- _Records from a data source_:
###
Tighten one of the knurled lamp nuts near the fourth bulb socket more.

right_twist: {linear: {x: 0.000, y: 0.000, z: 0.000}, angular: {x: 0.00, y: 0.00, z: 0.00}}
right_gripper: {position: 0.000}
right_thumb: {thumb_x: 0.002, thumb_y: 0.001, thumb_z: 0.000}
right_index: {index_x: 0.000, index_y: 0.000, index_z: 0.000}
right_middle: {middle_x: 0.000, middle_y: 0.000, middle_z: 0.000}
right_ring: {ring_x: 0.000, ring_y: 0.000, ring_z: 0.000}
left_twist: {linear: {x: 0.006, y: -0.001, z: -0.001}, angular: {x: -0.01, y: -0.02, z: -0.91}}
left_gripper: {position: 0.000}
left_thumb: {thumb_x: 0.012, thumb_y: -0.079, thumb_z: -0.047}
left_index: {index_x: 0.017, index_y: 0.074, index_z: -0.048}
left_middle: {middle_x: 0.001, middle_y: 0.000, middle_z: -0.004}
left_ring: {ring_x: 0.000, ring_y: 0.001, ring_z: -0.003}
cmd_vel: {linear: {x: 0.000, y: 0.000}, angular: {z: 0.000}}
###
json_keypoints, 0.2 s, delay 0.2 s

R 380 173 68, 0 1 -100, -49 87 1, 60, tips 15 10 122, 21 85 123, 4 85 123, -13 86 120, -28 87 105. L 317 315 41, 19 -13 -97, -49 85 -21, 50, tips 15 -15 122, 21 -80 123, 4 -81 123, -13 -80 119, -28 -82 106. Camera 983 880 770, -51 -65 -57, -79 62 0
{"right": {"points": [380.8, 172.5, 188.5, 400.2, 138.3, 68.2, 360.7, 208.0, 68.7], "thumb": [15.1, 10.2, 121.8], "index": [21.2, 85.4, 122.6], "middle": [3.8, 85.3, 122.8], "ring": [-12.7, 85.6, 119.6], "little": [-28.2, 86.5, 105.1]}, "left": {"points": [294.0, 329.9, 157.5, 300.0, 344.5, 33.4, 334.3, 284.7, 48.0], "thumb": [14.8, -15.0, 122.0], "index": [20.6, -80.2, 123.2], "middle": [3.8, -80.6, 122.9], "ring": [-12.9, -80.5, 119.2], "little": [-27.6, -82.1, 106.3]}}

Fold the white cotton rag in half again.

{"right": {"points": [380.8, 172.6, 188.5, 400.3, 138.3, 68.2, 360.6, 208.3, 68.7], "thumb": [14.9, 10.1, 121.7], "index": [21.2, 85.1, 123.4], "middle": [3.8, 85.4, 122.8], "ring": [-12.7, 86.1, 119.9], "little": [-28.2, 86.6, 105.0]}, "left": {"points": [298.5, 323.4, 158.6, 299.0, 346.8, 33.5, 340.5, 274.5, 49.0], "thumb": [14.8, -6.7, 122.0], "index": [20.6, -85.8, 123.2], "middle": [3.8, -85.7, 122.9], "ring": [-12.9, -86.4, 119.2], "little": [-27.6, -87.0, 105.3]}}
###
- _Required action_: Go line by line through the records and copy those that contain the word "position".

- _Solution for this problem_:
right_gripper: {position: 0.000}
left_gripper: {position: 0.000}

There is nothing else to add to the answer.